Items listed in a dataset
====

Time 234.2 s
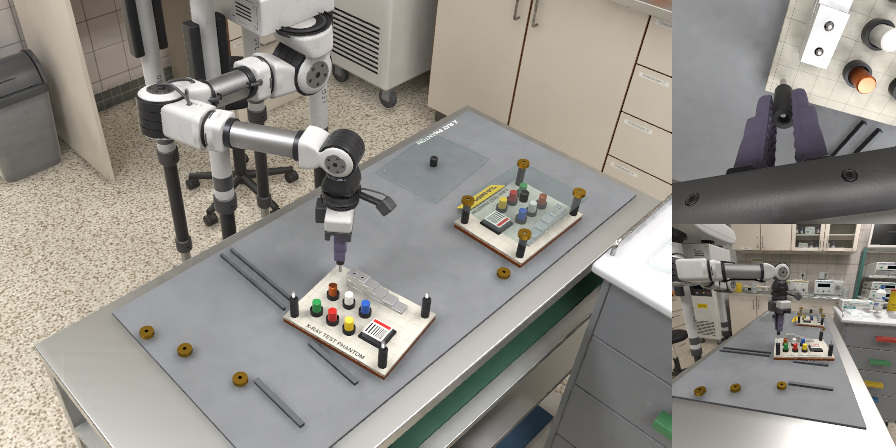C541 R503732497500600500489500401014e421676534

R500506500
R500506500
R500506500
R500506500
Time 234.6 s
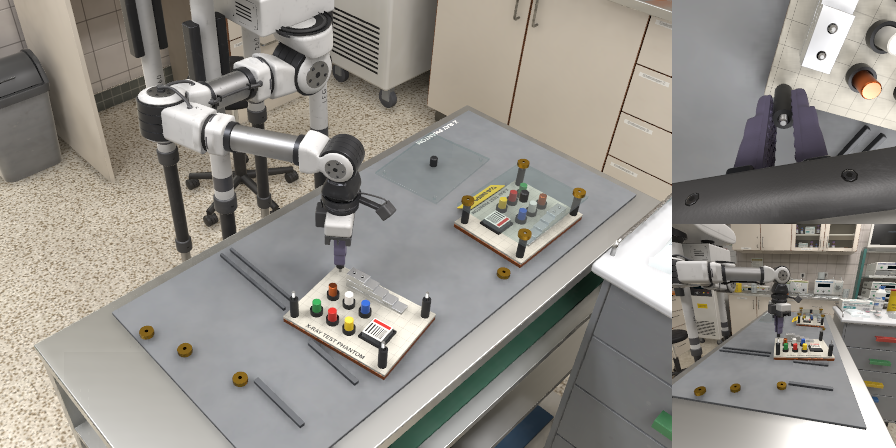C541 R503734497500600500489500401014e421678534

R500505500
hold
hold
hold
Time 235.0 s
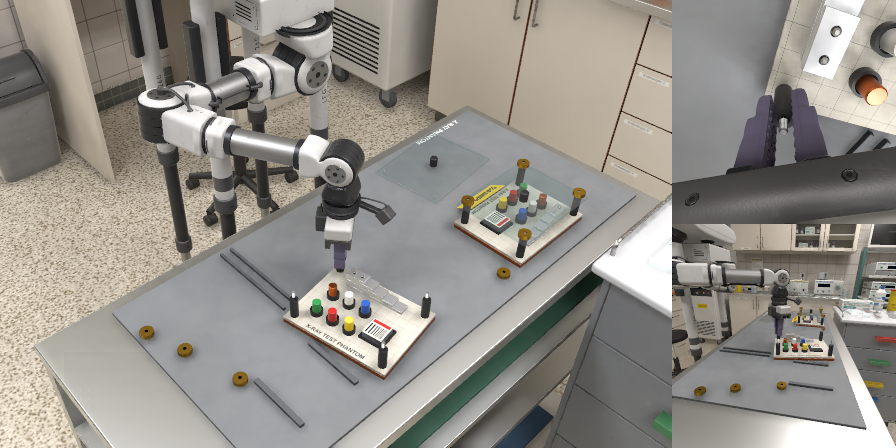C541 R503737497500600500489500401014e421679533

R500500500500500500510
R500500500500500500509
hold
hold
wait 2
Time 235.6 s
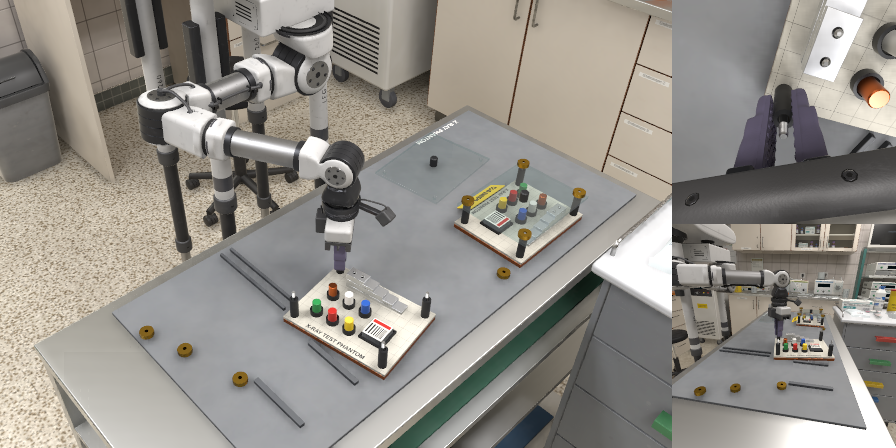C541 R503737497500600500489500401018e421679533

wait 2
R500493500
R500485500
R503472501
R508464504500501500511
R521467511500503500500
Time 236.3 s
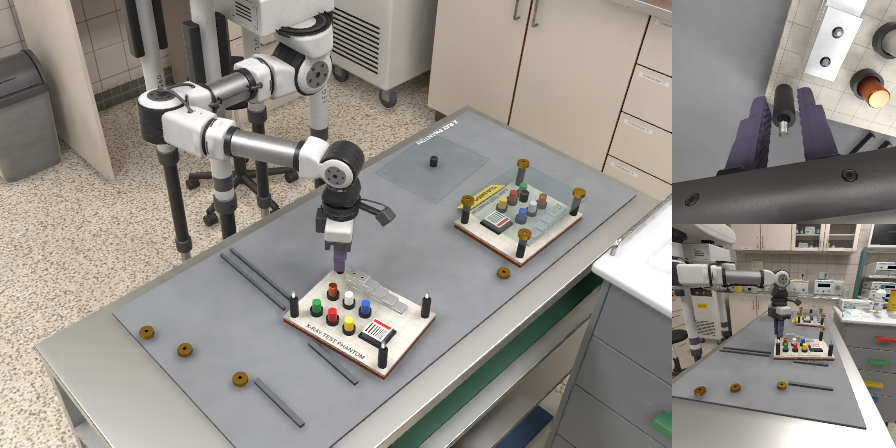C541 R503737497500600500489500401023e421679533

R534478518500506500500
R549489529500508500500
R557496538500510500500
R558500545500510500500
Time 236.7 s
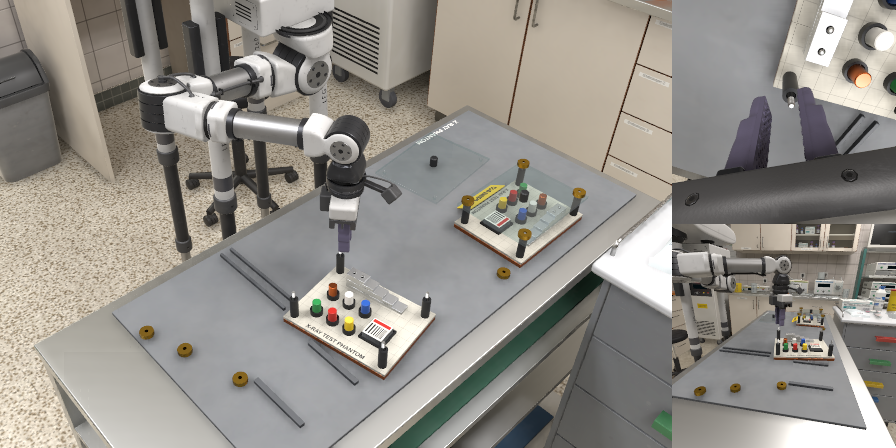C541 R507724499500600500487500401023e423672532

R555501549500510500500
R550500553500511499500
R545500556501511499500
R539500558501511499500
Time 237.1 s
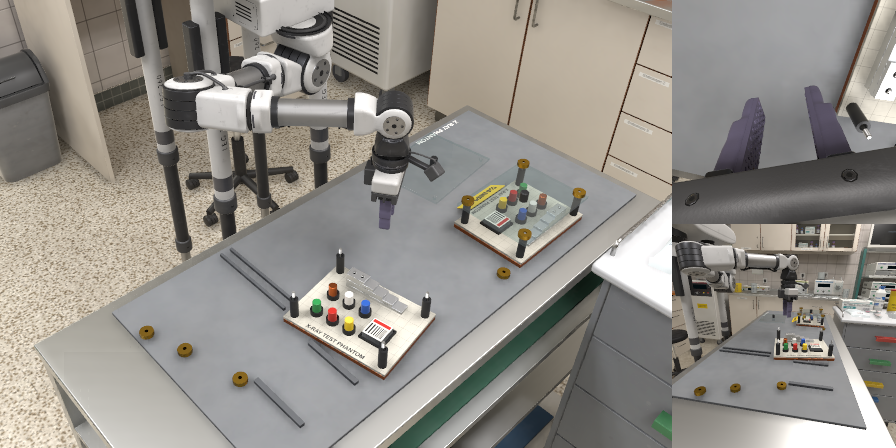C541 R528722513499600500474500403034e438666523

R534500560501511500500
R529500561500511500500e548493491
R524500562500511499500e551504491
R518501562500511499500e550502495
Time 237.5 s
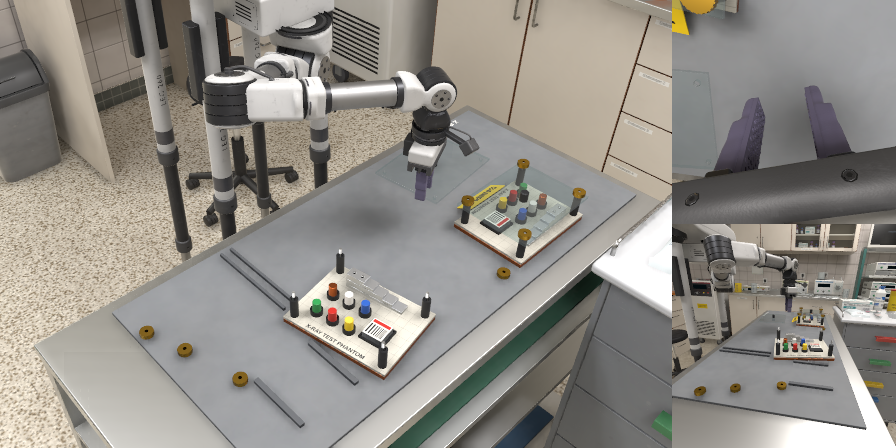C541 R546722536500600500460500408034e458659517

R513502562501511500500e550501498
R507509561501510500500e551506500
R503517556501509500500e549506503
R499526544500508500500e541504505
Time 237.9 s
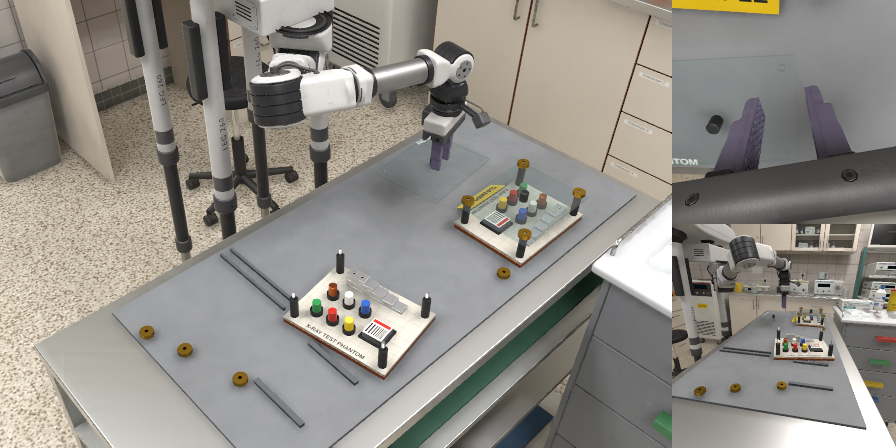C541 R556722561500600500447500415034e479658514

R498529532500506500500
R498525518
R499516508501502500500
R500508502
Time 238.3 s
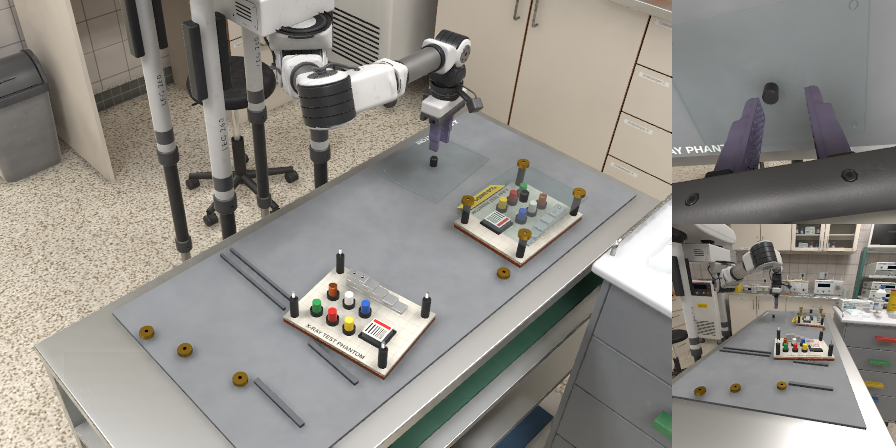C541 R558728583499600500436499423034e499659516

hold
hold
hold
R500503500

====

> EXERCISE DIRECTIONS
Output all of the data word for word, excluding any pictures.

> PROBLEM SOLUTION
Time 234.2 s
C541 R503732497500600500489500401014e421676534

R500506500
R500506500
R500506500
R500506500
Time 234.6 s
C541 R503734497500600500489500401014e421678534

R500505500
hold
hold
hold
Time 235.0 s
C541 R503737497500600500489500401014e421679533

R500500500500500500510
R500500500500500500509
hold
hold
wait 2
Time 235.6 s
C541 R503737497500600500489500401018e421679533

wait 2
R500493500
R500485500
R503472501
R508464504500501500511
R521467511500503500500
Time 236.3 s
C541 R503737497500600500489500401023e421679533

R534478518500506500500
R549489529500508500500
R557496538500510500500
R558500545500510500500
Time 236.7 s
C541 R507724499500600500487500401023e423672532

R555501549500510500500
R550500553500511499500
R545500556501511499500
R539500558501511499500
Time 237.1 s
C541 R528722513499600500474500403034e438666523

R534500560501511500500
R529500561500511500500e548493491
R524500562500511499500e551504491
R518501562500511499500e550502495
Time 237.5 s
C541 R546722536500600500460500408034e458659517

R513502562501511500500e550501498
R507509561501510500500e551506500
R503517556501509500500e549506503
R499526544500508500500e541504505
Time 237.9 s
C541 R556722561500600500447500415034e479658514

R498529532500506500500
R498525518
R499516508501502500500
R500508502
Time 238.3 s
C541 R558728583499600500436499423034e499659516

hold
hold
hold
R500503500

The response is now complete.